Sina Djafari: Regarding multiple SKUs from the same vendor stacked in a single product variant, if I understand correctly, this means that there’s a product, like a widget, and the same vendor might have different products that can fulfill that order. Each one is a different SKU and each has different costs. If that’s what you’re asking, the answer is, currently, no. We have some restrictions, such that for every product there can be only one vendor entry. However, we’re developing functionality to allow a single product to have multiple inventories from the same vendor with different SKUs and different costs. We’ve seen this sometimes in areas like electronics, where a customer wants to buy something, and there are different products, technically different SKUs, that all fulfill the same purpose. If that’s the case, it’s something we’re working on, but not something we allow right now.
Sina Djafari: Hopefully, I’ve answered that correctly. If anyone has specific questions like this that we’re not able to answer, feel free to send a question into our support help desk, and we can have a more technical person evaluate the need and understand it at a more detailed level.
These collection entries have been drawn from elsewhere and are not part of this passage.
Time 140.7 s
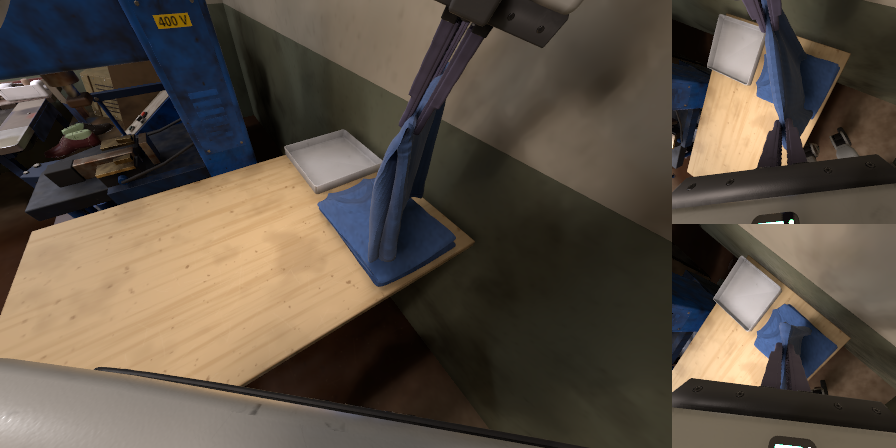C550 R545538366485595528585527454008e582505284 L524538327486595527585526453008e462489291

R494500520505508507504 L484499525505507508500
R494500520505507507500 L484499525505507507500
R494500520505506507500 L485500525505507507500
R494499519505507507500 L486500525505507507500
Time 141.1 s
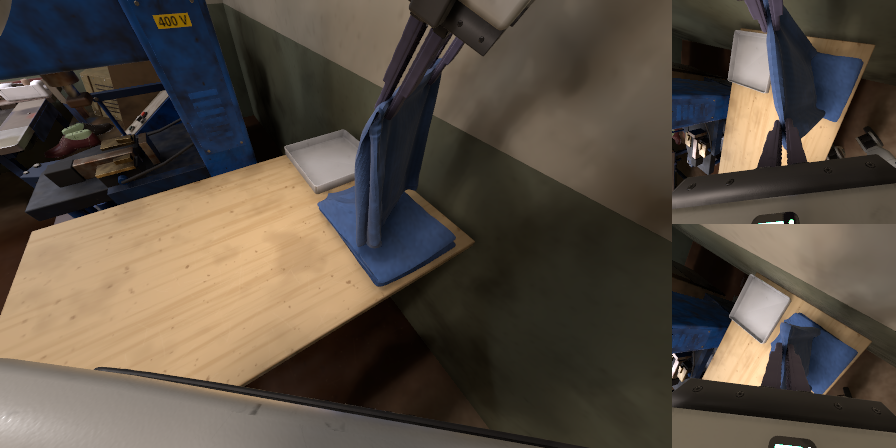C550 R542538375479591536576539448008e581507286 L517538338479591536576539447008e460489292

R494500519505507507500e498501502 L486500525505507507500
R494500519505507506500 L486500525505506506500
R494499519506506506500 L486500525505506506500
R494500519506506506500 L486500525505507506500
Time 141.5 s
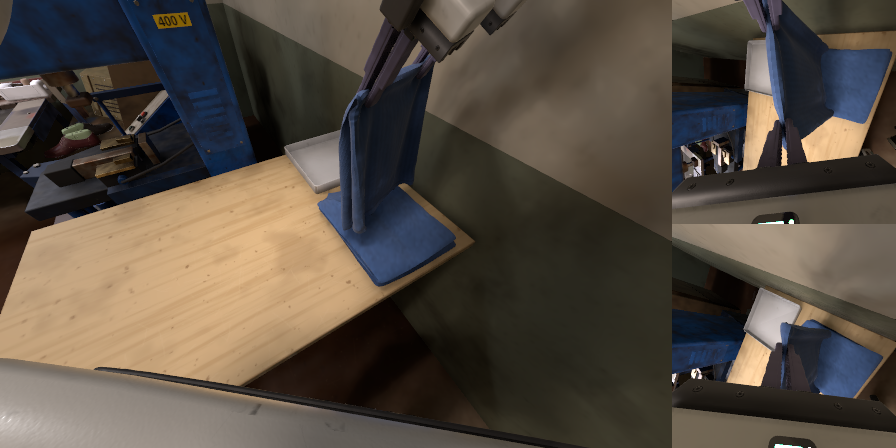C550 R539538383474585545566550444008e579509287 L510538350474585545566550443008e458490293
Ben Prager: We certainly love getting questions like this. It helps us understand what retailers are trying to accomplish and how we can enable that with our current software. If there are no further questions, we’ll move on.
Ben Prager: Let’s take this opportunity to thank you all for joining us today. It’s really exciting to meet other retailers that are interested in multi-supplier order routing, whether it’s something you currently have in place, or you’re looking to potentially implement. It’s great getting to introduce what we can potentially help you with. Now, before we go, our founder Sina Djafari would like to make some closing remarks. So, I’m going to pass it off to Sina. Again, thank you for your time.
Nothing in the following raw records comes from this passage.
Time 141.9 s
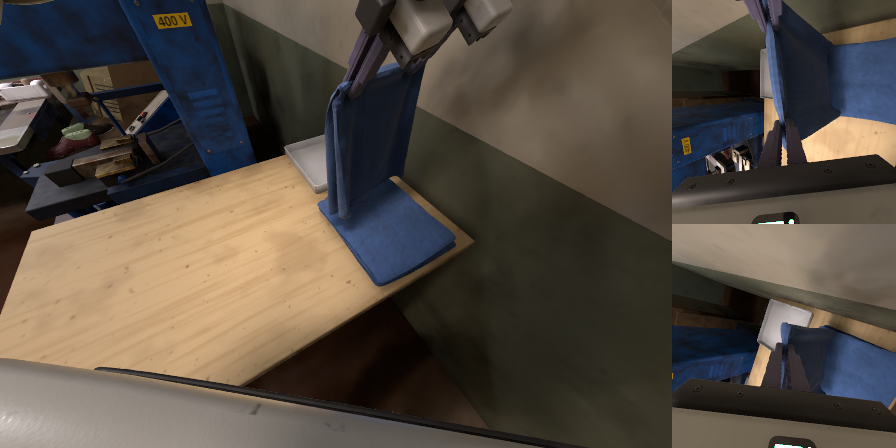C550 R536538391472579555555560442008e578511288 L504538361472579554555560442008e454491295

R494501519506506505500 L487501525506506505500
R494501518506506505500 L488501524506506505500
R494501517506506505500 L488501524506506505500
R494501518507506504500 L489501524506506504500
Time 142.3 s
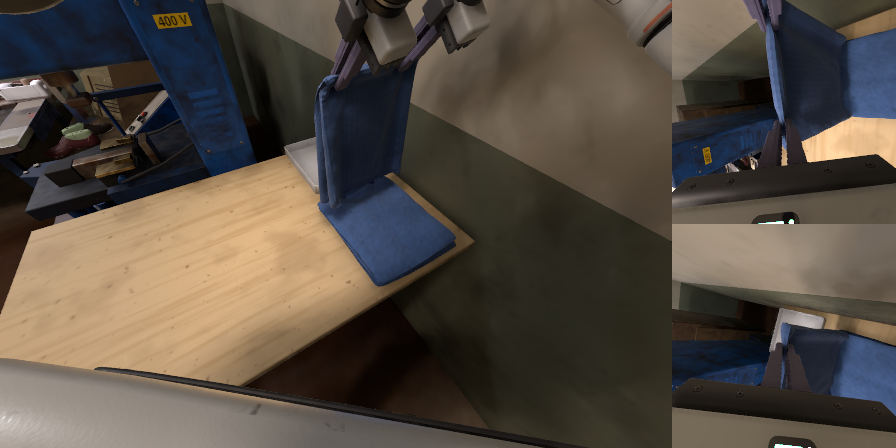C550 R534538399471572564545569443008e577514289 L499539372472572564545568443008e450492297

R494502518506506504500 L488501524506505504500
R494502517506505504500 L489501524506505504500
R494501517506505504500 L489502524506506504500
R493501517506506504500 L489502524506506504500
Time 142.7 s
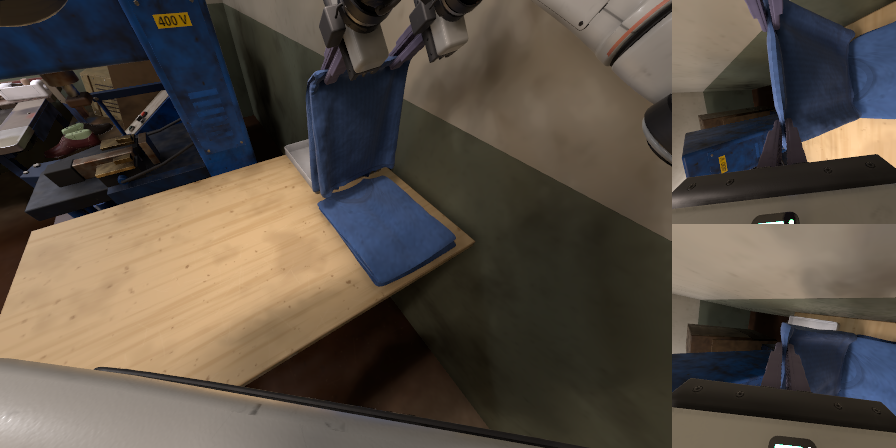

Sina Djafari: Thanks, Ben. And thanks, everyone, who’s joined us today, or is watching the recording. We hope you found it helpful. We’d love to hear any feedback that you have. This is our first retailer-focused webinar, and our goal is to share best practices that we see among our clients and e-commerce retailers in general, and to help our clients get the most out of Duoplane. We’re hoping to do more of these lunch-and-learn webinars, and to make them as useful as possible, we’d appreciate your feedback on what you liked, what you didn’t, and what topics you think would be useful to learn about.
Sina Djafari: On that note, we’ll send out a short survey after this call, and we’d really appreciate it if you could provide your feedback so we can keep improving. As Ben mentioned a few minutes ago, these kinds of questions that push us a little to understand new use cases and to go deeper into some of the corner cases that not a lot of retailers face are definitely the kind of things we want to hear about. We love trying to solve those types of problems. So we’d appreciate any feedback you have, either through a support ticket or in the survey.